I wouldn't for a moment exclude the possibility that the declaration of nulliy may have been in error. Canonical judges make errors sometimes. Sometimes people lie to Truibunals. All of this sort of thing is excruciatingly commonplace in the breakup of a marriage, whether the whole agony of it is dragged through civil or ecclesiastical courts, or both.

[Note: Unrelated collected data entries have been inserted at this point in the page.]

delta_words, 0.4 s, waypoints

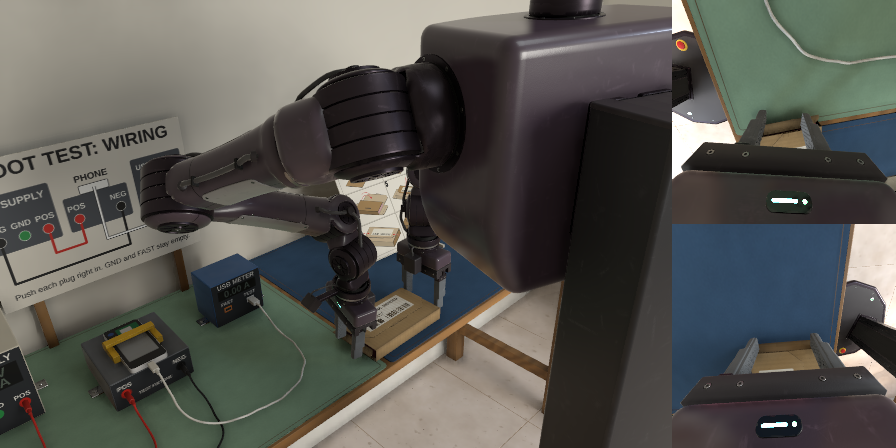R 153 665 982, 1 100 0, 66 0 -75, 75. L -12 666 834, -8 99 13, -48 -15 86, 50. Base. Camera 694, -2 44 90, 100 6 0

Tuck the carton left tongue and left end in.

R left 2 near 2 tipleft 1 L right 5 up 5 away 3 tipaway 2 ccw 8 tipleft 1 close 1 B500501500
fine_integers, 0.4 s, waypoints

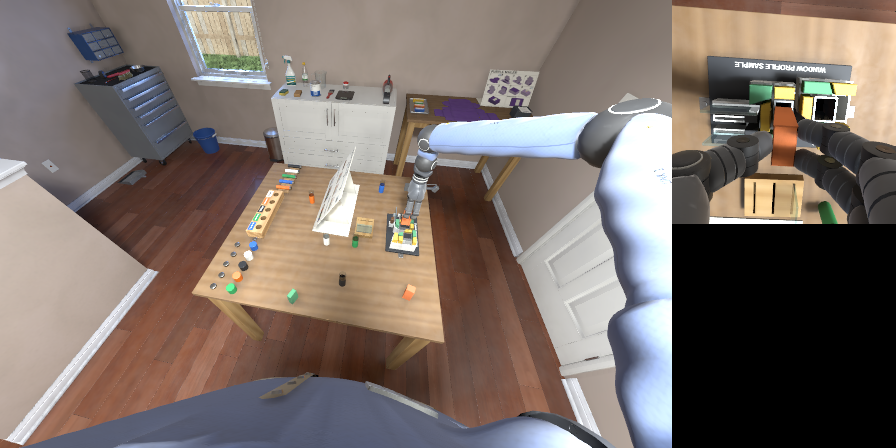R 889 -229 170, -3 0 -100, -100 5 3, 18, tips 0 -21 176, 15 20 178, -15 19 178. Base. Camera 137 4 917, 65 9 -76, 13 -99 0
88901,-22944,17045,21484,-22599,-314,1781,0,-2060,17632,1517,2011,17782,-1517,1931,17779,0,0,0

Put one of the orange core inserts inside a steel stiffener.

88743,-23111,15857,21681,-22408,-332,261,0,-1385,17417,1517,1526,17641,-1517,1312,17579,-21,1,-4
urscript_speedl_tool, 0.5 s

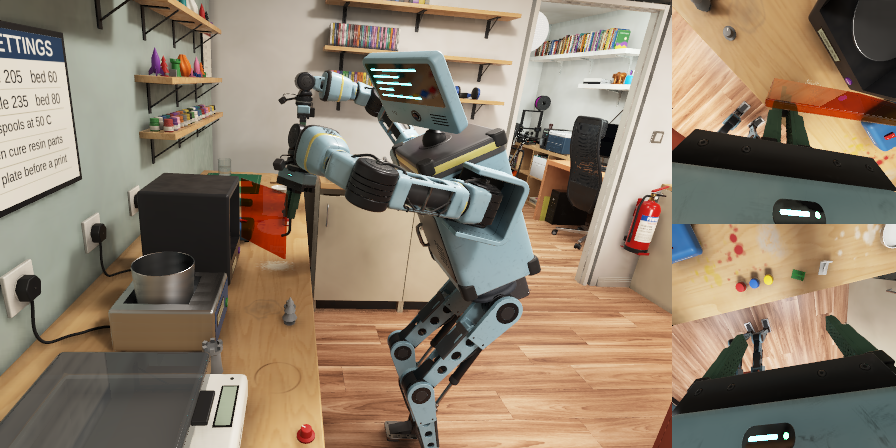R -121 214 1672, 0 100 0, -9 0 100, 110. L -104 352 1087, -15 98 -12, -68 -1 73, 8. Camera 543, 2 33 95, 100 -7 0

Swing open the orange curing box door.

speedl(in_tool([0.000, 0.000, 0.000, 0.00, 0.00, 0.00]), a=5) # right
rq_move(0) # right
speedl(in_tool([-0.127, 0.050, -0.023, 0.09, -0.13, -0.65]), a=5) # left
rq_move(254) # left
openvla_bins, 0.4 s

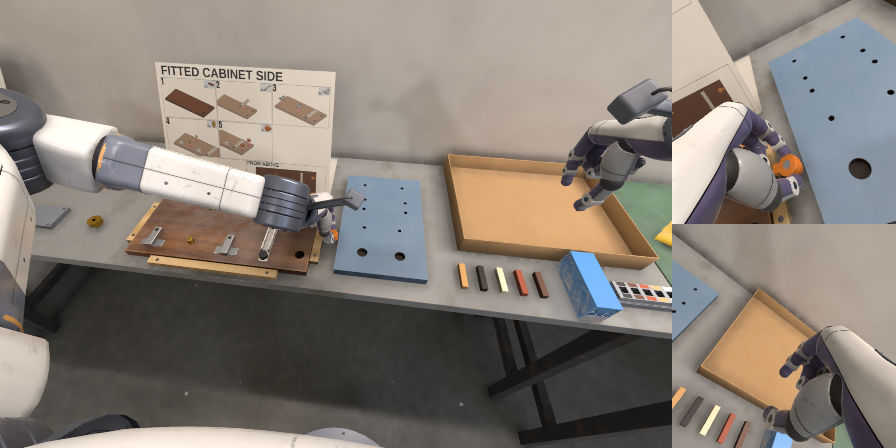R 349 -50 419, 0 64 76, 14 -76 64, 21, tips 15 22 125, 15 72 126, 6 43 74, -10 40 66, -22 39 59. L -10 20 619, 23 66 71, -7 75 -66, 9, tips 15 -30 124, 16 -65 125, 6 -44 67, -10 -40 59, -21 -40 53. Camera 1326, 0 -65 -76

However it is no reflection on the Church if people are dissing this man's original wife, and his children. The Chrch did not do that. The Church published no record of moral judgment against this woman, and said no disparaging word about the children.

This whole "she was called a whore, and her children bastards" thing is attributable to stupid or hateful onlookers. It has nothing --- nothing --- to do with the deliberations of the Tribunal.

The Church respeted her and her husband enough to treat their nuptial relationship seriously and try to evaluate the soundness of their vows on the basis of their own testimony ()hers as well as his.) She woud have had a canonical advocate: these things are not railroaded through on the insistence of one party only.

And a Declaration of Nullity does not mean their whole life together was a nullity. It just means that their vows involved some defect with the result that their marriage was not canonically whole from the start.

It is relly unjust to blame the Church for the damage done by slanderous gossip, by rash judgment, by ignorant and vicious tongues.

Some people dig their way to hell with their mouths.

37 posted on 11/09/2013 8:45:15 PM PST by Mrs. Don-o (Rash judgment = judgment with insufficient evidence, with no evidence, or against evidence.)